So, you’ve probably seen our recipes for breakfast in a rice cooker, and we promised chocolate cake. We wouldn’t want to make empty promises.
in a rice cooker!
Prep time: 5 mins
Total time: 1 hr 15 mins
1 1/2 cups white flour
1/2 cup raw sugar (or just white sugar)
4 tablespoons dark cocoa (powdered chocolate)
1 teaspoon baking soda
1/2 teaspoon salt
1/2 teaspoon cinnamon
1/4 teaspoon double-acting baking powder (leave out for heavier cake)
90 ml sunflower oil (any oil may be used)
1/2 teaspoon vanilla
1 tablespoon vinegar
1 cup water
- Add together the dry ingredients: 1.5 cups white flour, 1/2 cup raw sugar, 4 tablespoons dark cocoa (powdered chocolate), 1 teaspoon baking soda, 1/2 teaspoon salt, 1/2 teaspoon cinnamon, 1/4 teaspoon double acting baking powder (leave out for heavier cake).

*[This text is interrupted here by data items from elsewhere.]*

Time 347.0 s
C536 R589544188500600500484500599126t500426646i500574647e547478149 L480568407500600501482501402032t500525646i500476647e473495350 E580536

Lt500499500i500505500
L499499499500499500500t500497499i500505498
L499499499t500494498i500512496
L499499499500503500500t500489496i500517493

- Mix dry ingredients well.
- Add wet ingredients to the mixture: 90 ml of sunflower oil (any oil may be used),1/2 teaspoon vanilla, 1 tablespoon vinegar, 1 cup of water.

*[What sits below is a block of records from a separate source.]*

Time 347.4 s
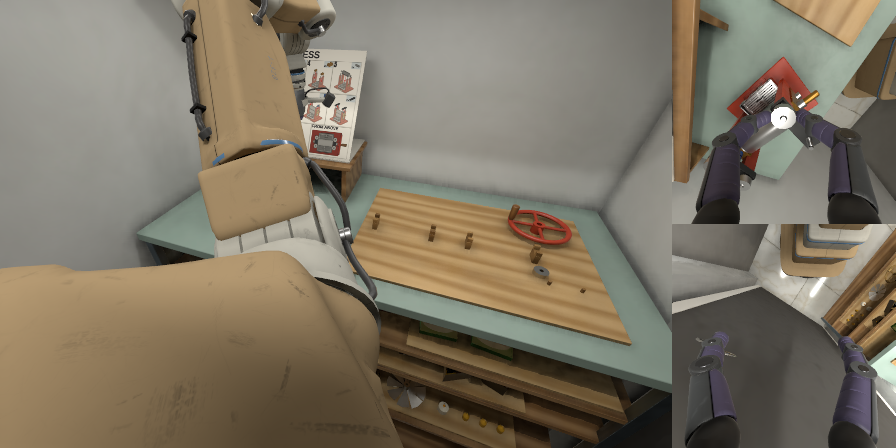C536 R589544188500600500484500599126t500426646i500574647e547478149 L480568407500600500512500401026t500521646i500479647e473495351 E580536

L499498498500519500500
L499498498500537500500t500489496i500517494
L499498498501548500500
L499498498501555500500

- Mix well till smooth, about 1 minute, do not over work batter.
- Pour batter into the well greased rice cooker bowl.
- Set rice cooker to ‘slow’ if possible for 60 minutes and start cooker (if your cooker does not have a slow setting don’t worry).
- Some rice cookers will go to warm cycle after 5 minutes, allow cooker to be in that mode for a few minutes (like preheating) then restart timer for remainder time to equal 60 minutes total cook time.

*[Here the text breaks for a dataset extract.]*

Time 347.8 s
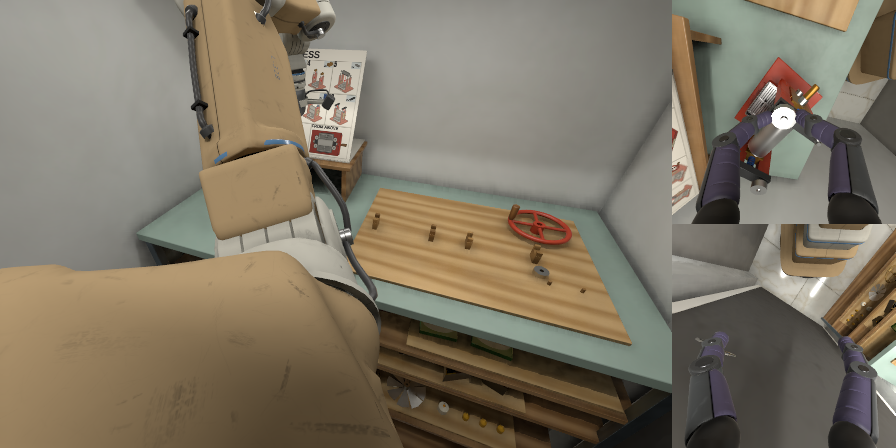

- Check cake at 45 minutes.
- Cake is finished when a toothpick comes out clean from edges and center of cake.
- Take rice cooker bowl out of machine when cake is finished cooking, and allow the cake to cool in the bowl for 15 minutes before removing.
- To remove the cake put flat plate on the top the rice cooker bowl and invert bowl in a smooth motion.
- Sprinkle with powdered sugar or top with your favorite frosting.
- Try not to eat the whole cake in one sitting!